Side note, but this product looks really cool! I have a fundamental mistrust of all boolean operations, so to see a system that actually works with degenerate cases correctly is refreshing.
I looked into this because part of our pipeline is forced to be chunked. Most advice I've seen boils down to "more contiguity = better", but without numbers, or at least not generalizable ones.
My concrete tasks will already reach peak performance before 128 kB and I couldn't find pure processing workloads that benefit significantly beyond 1 MB chunk size. Code is linked in the post, it would be nice to see results on more systems.

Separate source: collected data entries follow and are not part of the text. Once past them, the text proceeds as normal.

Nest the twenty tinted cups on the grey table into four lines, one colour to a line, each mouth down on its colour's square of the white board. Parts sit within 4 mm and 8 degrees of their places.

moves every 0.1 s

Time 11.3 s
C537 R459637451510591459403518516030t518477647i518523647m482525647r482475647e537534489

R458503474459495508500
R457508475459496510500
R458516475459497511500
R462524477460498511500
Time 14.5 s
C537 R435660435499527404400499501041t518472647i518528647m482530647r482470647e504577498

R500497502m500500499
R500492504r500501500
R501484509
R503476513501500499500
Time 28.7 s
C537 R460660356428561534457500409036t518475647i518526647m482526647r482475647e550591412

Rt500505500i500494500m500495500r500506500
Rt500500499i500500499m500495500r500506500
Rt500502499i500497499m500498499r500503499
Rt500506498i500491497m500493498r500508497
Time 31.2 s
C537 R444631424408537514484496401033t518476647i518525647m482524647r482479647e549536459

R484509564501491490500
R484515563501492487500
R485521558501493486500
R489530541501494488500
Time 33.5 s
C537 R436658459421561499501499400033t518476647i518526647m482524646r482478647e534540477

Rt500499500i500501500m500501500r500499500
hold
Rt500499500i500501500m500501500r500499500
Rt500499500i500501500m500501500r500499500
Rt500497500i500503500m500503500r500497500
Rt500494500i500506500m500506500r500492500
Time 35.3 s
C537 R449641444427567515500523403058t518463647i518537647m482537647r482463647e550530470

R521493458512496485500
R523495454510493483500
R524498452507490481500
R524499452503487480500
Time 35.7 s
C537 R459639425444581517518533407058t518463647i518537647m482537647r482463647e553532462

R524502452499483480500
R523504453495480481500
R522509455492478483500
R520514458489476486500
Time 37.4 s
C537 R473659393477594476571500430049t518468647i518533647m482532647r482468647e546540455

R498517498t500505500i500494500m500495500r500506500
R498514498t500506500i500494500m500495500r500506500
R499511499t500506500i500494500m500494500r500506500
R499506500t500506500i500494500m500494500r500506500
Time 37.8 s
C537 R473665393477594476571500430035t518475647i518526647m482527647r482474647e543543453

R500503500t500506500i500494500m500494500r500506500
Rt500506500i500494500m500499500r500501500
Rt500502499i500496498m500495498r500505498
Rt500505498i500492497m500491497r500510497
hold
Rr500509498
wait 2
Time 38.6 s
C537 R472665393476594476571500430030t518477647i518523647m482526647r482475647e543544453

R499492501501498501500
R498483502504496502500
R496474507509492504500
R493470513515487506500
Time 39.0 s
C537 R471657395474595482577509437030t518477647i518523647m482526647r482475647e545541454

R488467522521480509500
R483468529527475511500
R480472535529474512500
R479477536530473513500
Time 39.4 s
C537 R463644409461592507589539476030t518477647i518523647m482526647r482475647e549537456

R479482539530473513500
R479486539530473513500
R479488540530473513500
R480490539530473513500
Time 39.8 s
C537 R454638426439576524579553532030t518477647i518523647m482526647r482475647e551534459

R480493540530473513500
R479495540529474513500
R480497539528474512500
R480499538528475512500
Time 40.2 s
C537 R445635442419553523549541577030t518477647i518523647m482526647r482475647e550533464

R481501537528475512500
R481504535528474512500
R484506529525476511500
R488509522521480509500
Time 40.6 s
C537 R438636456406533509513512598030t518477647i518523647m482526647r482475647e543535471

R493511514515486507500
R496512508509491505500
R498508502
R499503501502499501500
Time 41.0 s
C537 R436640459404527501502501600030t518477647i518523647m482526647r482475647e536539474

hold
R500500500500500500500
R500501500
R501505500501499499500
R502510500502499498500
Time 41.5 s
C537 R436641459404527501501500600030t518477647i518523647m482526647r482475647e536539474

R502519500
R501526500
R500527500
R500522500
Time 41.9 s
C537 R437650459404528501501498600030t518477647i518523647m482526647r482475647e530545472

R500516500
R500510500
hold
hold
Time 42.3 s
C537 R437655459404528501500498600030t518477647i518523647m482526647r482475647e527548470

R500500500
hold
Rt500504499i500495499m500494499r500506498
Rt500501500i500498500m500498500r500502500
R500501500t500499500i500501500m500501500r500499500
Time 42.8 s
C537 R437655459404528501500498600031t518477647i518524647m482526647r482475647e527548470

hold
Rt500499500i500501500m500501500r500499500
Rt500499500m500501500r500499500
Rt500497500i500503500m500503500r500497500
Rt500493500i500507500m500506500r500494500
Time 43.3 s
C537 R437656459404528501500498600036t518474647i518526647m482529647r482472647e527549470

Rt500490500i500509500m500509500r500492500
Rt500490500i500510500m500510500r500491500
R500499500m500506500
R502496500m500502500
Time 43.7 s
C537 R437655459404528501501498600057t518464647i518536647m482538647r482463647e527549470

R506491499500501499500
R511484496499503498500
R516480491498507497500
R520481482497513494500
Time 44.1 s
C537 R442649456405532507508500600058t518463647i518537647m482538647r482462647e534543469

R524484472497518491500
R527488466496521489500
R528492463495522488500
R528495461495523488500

Would kernel huge pages possibly have an effect here also?
is this an attempt at nerd sniping? ;-)
on GPU databases sometimes we go up to the GB range per "item of work" (input permitting) as it's very efficient.
I need to add it to my TODO list to have a look at your github code...
This is good data, but I'm not sure what the actionable is for me as a Grug Programmer.
It means if I'm doing very light processing (sums) I should try to move that to structure-of-arrays to take advantage of cache? But if I'm doing something very expensive, I can leave it as array-of-structures, since the computation will dominate the memory access in Amdahl's Law analysis?
This data should tell me something about organizing my data and accessing it, right?
I’ve casually experimented with this in python a number of times for various hot loops, including those where I’m passing the chunk between c routines. On Apple M1 I’ve never seen a case where chunks larger than 16k mattered. That’s the page size, so totally unsurprising.
Nevertheless it’s been a helpful rule of thumb to not overthink optimizations.